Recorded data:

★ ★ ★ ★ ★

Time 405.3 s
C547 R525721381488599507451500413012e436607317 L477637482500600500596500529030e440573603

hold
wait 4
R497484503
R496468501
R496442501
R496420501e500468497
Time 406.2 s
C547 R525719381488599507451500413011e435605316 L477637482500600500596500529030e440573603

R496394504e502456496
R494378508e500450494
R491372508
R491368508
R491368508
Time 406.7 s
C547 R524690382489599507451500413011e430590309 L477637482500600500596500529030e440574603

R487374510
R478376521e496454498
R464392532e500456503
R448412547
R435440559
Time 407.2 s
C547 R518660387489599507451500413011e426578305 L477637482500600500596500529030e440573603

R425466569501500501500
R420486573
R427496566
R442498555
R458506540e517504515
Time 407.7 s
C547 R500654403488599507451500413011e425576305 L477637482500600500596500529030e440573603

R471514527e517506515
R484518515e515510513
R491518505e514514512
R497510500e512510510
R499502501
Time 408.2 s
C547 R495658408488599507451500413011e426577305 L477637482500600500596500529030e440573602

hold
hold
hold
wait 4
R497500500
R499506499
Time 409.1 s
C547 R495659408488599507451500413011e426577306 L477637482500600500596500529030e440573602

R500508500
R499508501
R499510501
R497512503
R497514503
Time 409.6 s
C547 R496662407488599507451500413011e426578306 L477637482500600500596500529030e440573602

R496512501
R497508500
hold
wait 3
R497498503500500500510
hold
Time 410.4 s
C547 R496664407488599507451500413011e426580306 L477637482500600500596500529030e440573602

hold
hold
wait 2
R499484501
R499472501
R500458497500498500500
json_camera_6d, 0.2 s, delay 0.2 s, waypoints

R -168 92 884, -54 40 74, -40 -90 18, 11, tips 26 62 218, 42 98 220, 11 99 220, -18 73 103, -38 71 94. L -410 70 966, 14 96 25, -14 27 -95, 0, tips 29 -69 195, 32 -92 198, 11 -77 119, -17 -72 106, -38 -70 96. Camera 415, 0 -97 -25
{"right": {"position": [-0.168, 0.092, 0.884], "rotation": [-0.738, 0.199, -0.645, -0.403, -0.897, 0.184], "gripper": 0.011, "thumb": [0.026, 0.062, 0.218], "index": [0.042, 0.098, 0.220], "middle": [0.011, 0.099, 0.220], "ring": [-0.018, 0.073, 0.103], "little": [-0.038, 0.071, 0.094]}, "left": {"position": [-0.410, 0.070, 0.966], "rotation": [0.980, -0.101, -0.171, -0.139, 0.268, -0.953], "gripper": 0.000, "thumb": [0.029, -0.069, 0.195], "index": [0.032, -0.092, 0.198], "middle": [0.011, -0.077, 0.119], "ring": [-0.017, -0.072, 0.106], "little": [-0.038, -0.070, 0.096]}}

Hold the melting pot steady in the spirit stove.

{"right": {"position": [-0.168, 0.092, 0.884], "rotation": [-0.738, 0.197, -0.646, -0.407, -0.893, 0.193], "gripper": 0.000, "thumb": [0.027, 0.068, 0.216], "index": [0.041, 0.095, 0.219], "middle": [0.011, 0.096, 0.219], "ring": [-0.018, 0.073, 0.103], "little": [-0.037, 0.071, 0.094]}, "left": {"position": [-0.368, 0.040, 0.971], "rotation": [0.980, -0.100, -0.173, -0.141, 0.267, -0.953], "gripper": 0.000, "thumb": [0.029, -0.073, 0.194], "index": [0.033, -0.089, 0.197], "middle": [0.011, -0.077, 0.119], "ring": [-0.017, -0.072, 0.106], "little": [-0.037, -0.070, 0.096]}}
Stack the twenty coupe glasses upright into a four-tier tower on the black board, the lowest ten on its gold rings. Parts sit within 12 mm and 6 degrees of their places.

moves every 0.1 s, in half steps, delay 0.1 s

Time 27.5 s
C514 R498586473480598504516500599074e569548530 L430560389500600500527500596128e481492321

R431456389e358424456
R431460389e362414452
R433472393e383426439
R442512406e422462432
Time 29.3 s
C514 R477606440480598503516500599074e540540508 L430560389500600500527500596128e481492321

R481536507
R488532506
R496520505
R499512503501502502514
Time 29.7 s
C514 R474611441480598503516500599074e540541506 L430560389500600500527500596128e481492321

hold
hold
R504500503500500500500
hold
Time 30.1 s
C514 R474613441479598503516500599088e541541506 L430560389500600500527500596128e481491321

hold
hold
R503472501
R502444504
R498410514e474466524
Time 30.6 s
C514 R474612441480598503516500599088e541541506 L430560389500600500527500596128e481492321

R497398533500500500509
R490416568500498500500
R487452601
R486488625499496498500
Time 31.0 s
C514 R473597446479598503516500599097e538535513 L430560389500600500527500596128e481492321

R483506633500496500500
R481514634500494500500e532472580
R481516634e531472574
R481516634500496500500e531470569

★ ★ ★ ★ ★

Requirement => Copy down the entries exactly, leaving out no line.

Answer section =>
Time 405.3 s
C547 R525721381488599507451500413012e436607317 L477637482500600500596500529030e440573603

hold
wait 4
R497484503
R496468501
R496442501
R496420501e500468497
Time 406.2 s
C547 R525719381488599507451500413011e435605316 L477637482500600500596500529030e440573603

R496394504e502456496
R494378508e500450494
R491372508
R491368508
R491368508
Time 406.7 s
C547 R524690382489599507451500413011e430590309 L477637482500600500596500529030e440574603

R487374510
R478376521e496454498
R464392532e500456503
R448412547
R435440559
Time 407.2 s
C547 R518660387489599507451500413011e426578305 L477637482500600500596500529030e440573603

R425466569501500501500
R420486573
R427496566
R442498555
R458506540e517504515
Time 407.7 s
C547 R500654403488599507451500413011e425576305 L477637482500600500596500529030e440573603

R471514527e517506515
R484518515e515510513
R491518505e514514512
R497510500e512510510
R499502501
Time 408.2 s
C547 R495658408488599507451500413011e426577305 L477637482500600500596500529030e440573602

hold
hold
hold
wait 4
R497500500
R499506499
Time 409.1 s
C547 R495659408488599507451500413011e426577306 L477637482500600500596500529030e440573602

R500508500
R499508501
R499510501
R497512503
R497514503
Time 409.6 s
C547 R496662407488599507451500413011e426578306 L477637482500600500596500529030e440573602

R496512501
R497508500
hold
wait 3
R497498503500500500510
hold
Time 410.4 s
C547 R496664407488599507451500413011e426580306 L477637482500600500596500529030e440573602

hold
hold
wait 2
R499484501
R499472501
R500458497500498500500
json_camera_6d, 0.2 s, delay 0.2 s, waypoints

R -168 92 884, -54 40 74, -40 -90 18, 11, tips 26 62 218, 42 98 220, 11 99 220, -18 73 103, -38 71 94. L -410 70 966, 14 96 25, -14 27 -95, 0, tips 29 -69 195, 32 -92 198, 11 -77 119, -17 -72 106, -38 -70 96. Camera 415, 0 -97 -25
{"right": {"position": [-0.168, 0.092, 0.884], "rotation": [-0.738, 0.199, -0.645, -0.403, -0.897, 0.184], "gripper": 0.011, "thumb": [0.026, 0.062, 0.218], "index": [0.042, 0.098, 0.220], "middle": [0.011, 0.099, 0.220], "ring": [-0.018, 0.073, 0.103], "little": [-0.038, 0.071, 0.094]}, "left": {"position": [-0.410, 0.070, 0.966], "rotation": [0.980, -0.101, -0.171, -0.139, 0.268, -0.953], "gripper": 0.000, "thumb": [0.029, -0.069, 0.195], "index": [0.032, -0.092, 0.198], "middle": [0.011, -0.077, 0.119], "ring": [-0.017, -0.072, 0.106], "little": [-0.038, -0.070, 0.096]}}

Hold the melting pot steady in the spirit stove.

{"right": {"position": [-0.168, 0.092, 0.884], "rotation": [-0.738, 0.197, -0.646, -0.407, -0.893, 0.193], "gripper": 0.000, "thumb": [0.027, 0.068, 0.216], "index": [0.041, 0.095, 0.219], "middle": [0.011, 0.096, 0.219], "ring": [-0.018, 0.073, 0.103], "little": [-0.037, 0.071, 0.094]}, "left": {"position": [-0.368, 0.040, 0.971], "rotation": [0.980, -0.100, -0.173, -0.141, 0.267, -0.953], "gripper": 0.000, "thumb": [0.029, -0.073, 0.194], "index": [0.033, -0.089, 0.197], "middle": [0.011, -0.077, 0.119], "ring": [-0.017, -0.072, 0.106], "little": [-0.037, -0.070, 0.096]}}
Stack the twenty coupe glasses upright into a four-tier tower on the black board, the lowest ten on its gold rings. Parts sit within 12 mm and 6 degrees of their places.

moves every 0.1 s, in half steps, delay 0.1 s

Time 27.5 s
C514 R498586473480598504516500599074e569548530 L430560389500600500527500596128e481492321

R431456389e358424456
R431460389e362414452
R433472393e383426439
R442512406e422462432
Time 29.3 s
C514 R477606440480598503516500599074e540540508 L430560389500600500527500596128e481492321

R481536507
R488532506
R496520505
R499512503501502502514
Time 29.7 s
C514 R474611441480598503516500599074e540541506 L430560389500600500527500596128e481492321

hold
hold
R504500503500500500500
hold
Time 30.1 s
C514 R474613441479598503516500599088e541541506 L430560389500600500527500596128e481491321

hold
hold
R503472501
R502444504
R498410514e474466524
Time 30.6 s
C514 R474612441480598503516500599088e541541506 L430560389500600500527500596128e481492321

R497398533500500500509
R490416568500498500500
R487452601
R486488625499496498500
Time 31.0 s
C514 R473597446479598503516500599097e538535513 L430560389500600500527500596128e481492321

R483506633500496500500
R481514634500494500500e532472580
R481516634e531472574
R481516634500496500500e531470569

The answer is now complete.